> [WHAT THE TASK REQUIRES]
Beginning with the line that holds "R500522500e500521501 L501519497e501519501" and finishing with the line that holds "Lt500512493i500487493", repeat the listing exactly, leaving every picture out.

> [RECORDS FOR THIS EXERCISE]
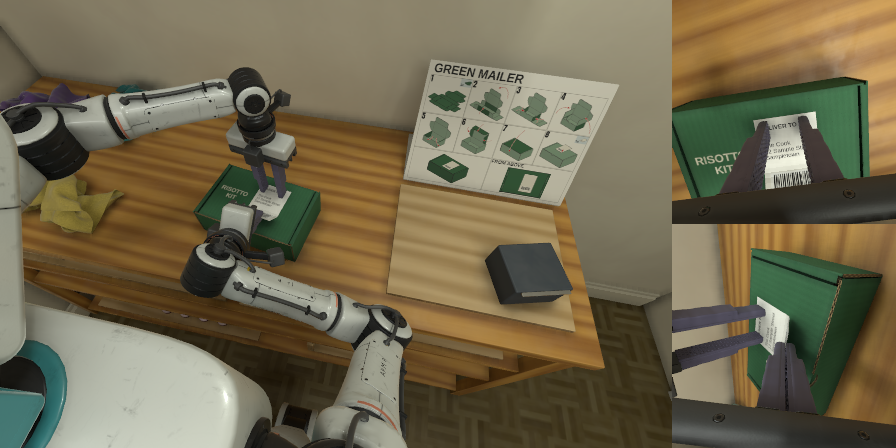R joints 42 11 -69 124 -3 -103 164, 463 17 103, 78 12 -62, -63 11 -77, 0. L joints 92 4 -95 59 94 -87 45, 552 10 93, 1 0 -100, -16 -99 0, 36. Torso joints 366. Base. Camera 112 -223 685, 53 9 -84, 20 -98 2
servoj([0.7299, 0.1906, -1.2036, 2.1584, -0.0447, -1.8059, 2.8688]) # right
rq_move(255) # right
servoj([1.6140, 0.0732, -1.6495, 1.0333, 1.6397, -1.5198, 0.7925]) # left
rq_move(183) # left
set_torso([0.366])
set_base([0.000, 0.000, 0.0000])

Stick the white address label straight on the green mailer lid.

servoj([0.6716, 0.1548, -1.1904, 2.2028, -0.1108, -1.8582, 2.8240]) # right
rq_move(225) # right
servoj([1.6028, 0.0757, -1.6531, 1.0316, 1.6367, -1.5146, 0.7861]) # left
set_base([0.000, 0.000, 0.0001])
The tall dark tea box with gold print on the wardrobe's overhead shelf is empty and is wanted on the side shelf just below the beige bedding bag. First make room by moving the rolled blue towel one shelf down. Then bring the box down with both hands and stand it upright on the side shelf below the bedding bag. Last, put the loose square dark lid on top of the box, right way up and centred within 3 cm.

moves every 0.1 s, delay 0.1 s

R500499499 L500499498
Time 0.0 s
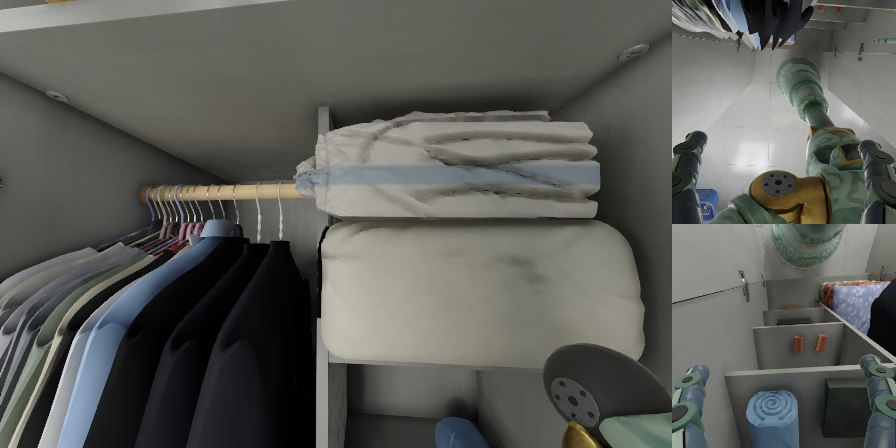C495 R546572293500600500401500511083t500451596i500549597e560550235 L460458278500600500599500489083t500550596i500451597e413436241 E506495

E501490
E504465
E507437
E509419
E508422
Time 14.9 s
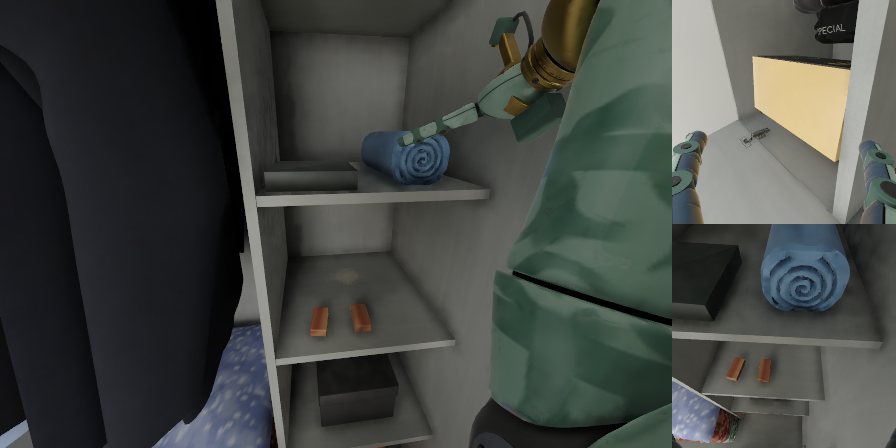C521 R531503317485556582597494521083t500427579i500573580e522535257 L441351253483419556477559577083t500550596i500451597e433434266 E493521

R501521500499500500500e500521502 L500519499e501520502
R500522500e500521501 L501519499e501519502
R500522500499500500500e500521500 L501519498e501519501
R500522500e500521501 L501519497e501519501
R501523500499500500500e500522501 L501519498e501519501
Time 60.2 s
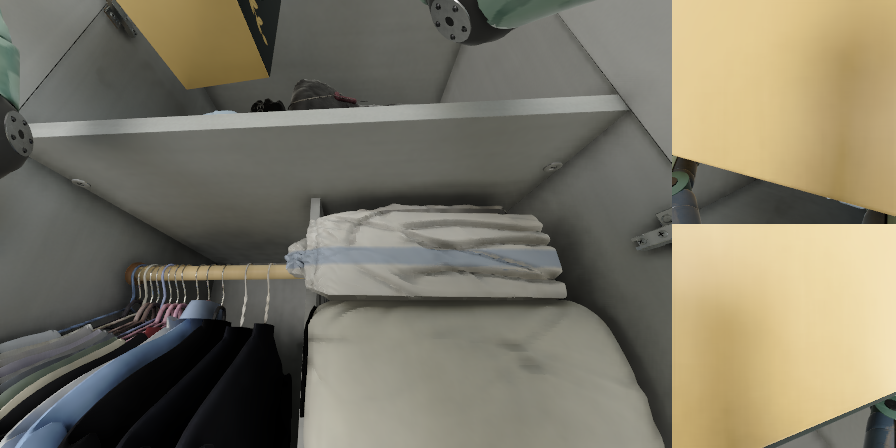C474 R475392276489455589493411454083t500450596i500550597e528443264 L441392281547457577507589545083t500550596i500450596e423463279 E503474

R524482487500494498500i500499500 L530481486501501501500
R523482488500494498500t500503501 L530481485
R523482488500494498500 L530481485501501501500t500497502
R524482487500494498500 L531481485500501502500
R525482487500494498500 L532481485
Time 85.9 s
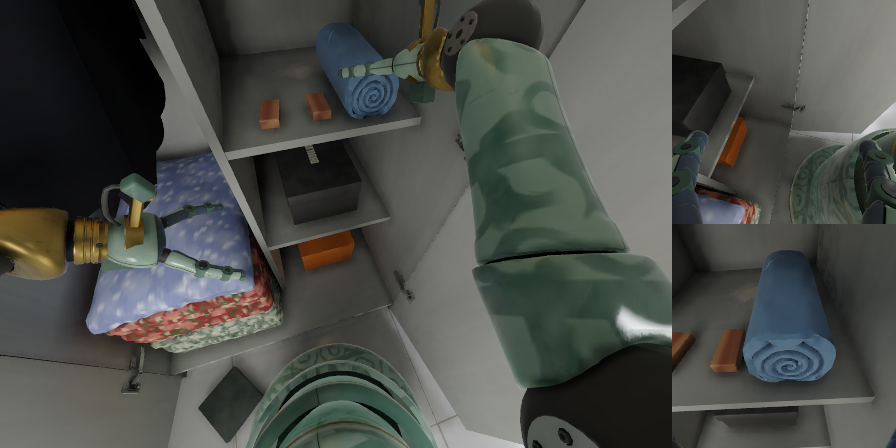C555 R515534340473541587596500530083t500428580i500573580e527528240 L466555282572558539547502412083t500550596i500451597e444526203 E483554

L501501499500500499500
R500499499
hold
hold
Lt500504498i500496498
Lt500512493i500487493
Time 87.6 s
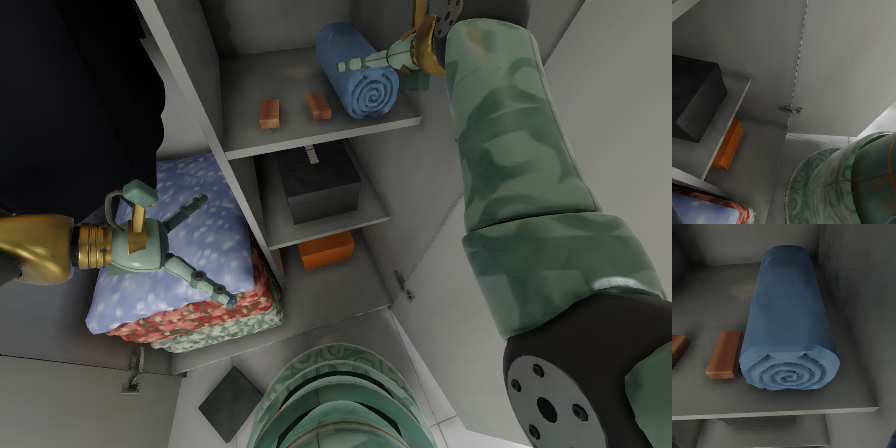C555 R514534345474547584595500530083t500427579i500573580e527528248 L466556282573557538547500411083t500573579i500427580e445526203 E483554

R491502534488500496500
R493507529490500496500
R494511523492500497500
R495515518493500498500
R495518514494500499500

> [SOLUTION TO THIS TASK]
R500522500e500521501 L501519497e501519501
R501523500499500500500e500522501 L501519498e501519501
Time 60.2 s
C474 R475392276489455589493411454083t500450596i500550597e528443264 L441392281547457577507589545083t500550596i500450596e423463279 E503474

R524482487500494498500i500499500 L530481486501501501500
R523482488500494498500t500503501 L530481485
R523482488500494498500 L530481485501501501500t500497502
R524482487500494498500 L531481485500501502500
R525482487500494498500 L532481485
Time 85.9 s
C555 R515534340473541587596500530083t500428580i500573580e527528240 L466555282572558539547502412083t500550596i500451597e444526203 E483554

L501501499500500499500
R500499499
hold
hold
Lt500504498i500496498
Lt500512493i500487493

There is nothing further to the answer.